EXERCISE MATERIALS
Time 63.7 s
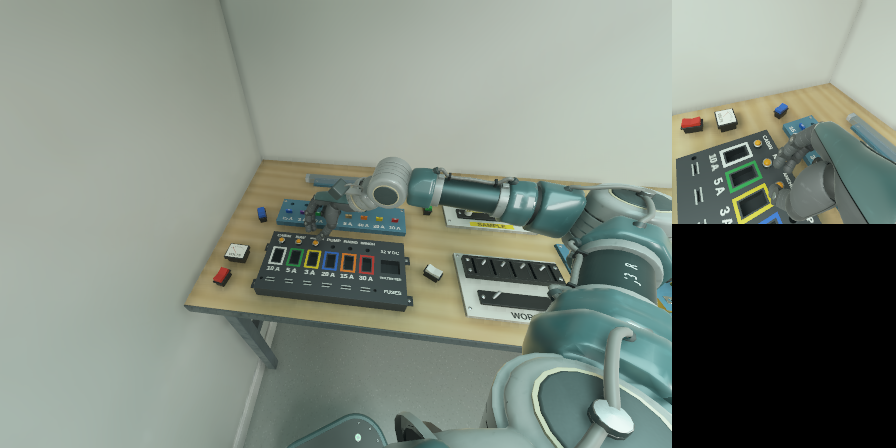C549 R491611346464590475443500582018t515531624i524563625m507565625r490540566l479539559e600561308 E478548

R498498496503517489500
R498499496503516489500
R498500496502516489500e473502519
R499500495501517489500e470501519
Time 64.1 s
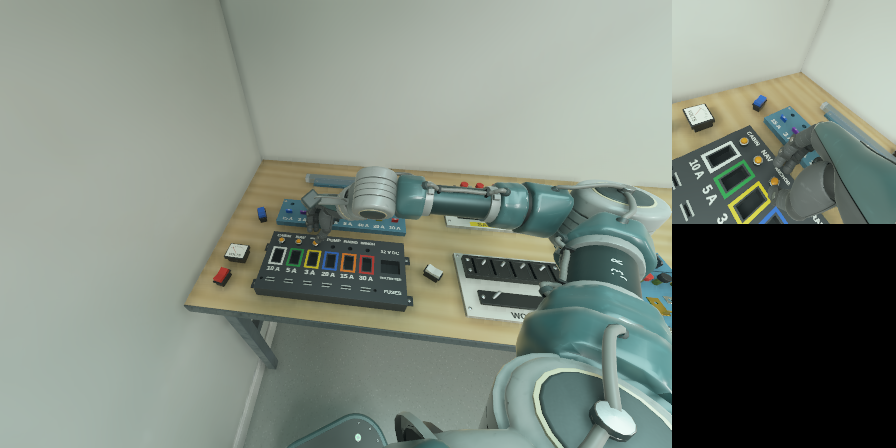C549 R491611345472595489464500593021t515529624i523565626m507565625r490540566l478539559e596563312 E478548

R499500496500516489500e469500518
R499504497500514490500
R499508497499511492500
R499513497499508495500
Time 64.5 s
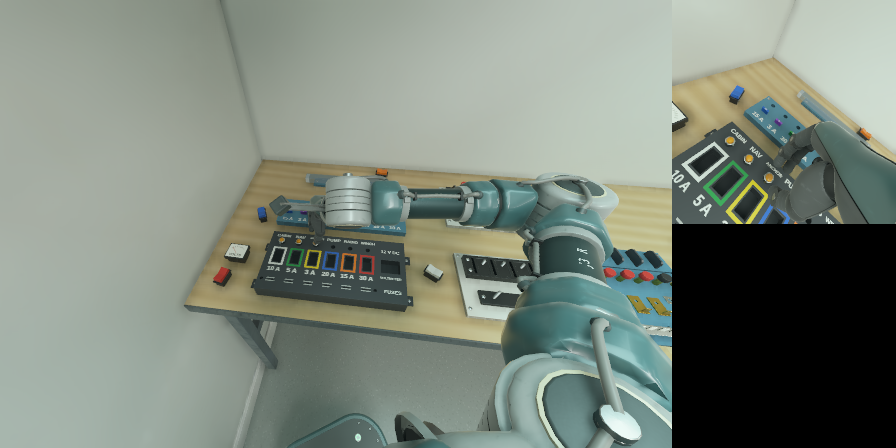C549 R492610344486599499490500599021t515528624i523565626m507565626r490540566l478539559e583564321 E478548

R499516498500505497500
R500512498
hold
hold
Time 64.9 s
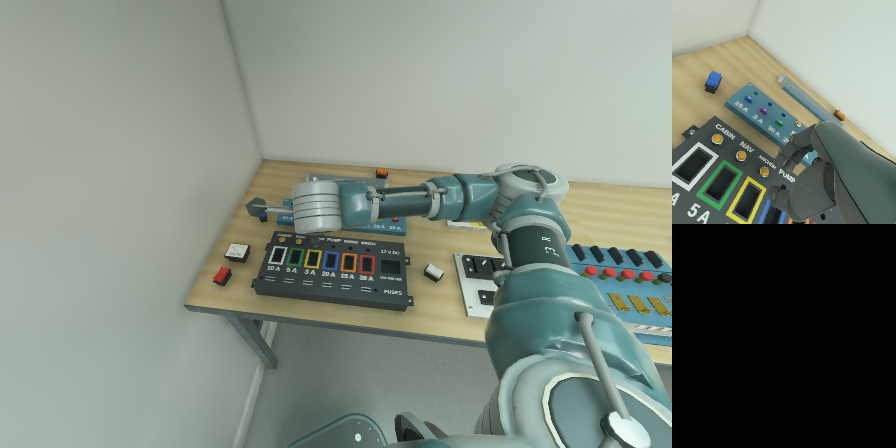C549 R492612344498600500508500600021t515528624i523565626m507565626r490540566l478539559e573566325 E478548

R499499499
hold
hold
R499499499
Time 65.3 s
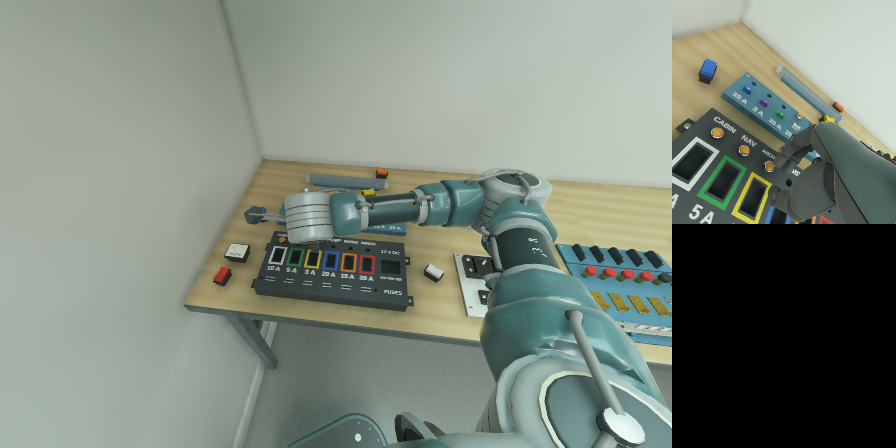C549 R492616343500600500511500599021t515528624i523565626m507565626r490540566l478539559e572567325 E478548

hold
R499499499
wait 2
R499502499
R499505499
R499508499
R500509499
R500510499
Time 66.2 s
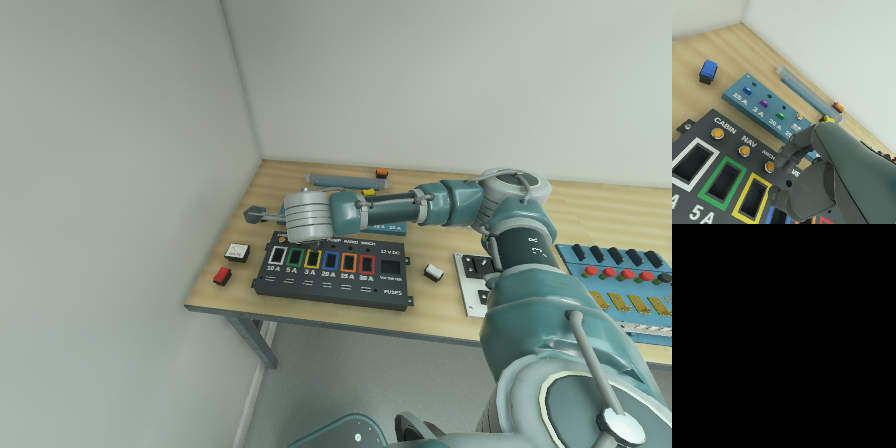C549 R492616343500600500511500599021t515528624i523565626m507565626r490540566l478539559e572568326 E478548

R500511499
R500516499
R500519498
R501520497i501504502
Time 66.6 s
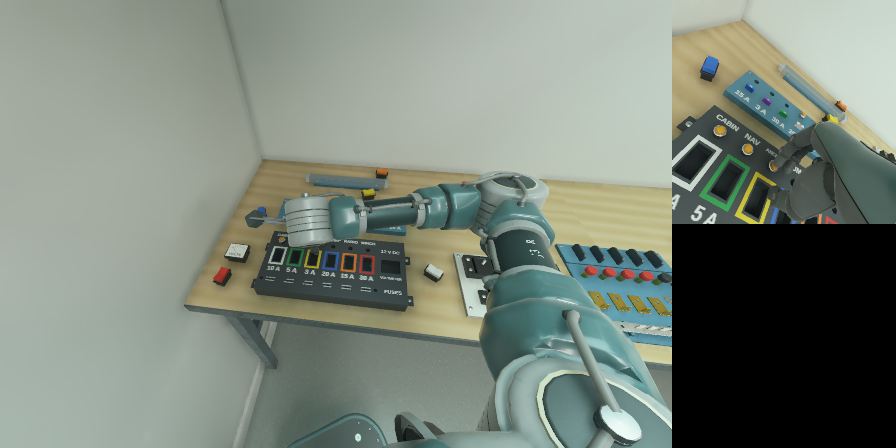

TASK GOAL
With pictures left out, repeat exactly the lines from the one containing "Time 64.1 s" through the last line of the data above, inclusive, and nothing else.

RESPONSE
Time 64.1 s
C549 R491611345472595489464500593021t515529624i523565626m507565625r490540566l478539559e596563312 E478548

R499500496500516489500e469500518
R499504497500514490500
R499508497499511492500
R499513497499508495500
Time 64.5 s
C549 R492610344486599499490500599021t515528624i523565626m507565626r490540566l478539559e583564321 E478548

R499516498500505497500
R500512498
hold
hold
Time 64.9 s
C549 R492612344498600500508500600021t515528624i523565626m507565626r490540566l478539559e573566325 E478548

R499499499
hold
hold
R499499499
Time 65.3 s
C549 R492616343500600500511500599021t515528624i523565626m507565626r490540566l478539559e572567325 E478548

hold
R499499499
wait 2
R499502499
R499505499
R499508499
R500509499
R500510499
Time 66.2 s
C549 R492616343500600500511500599021t515528624i523565626m507565626r490540566l478539559e572568326 E478548

R500511499
R500516499
R500519498
R501520497i501504502
Time 66.6 s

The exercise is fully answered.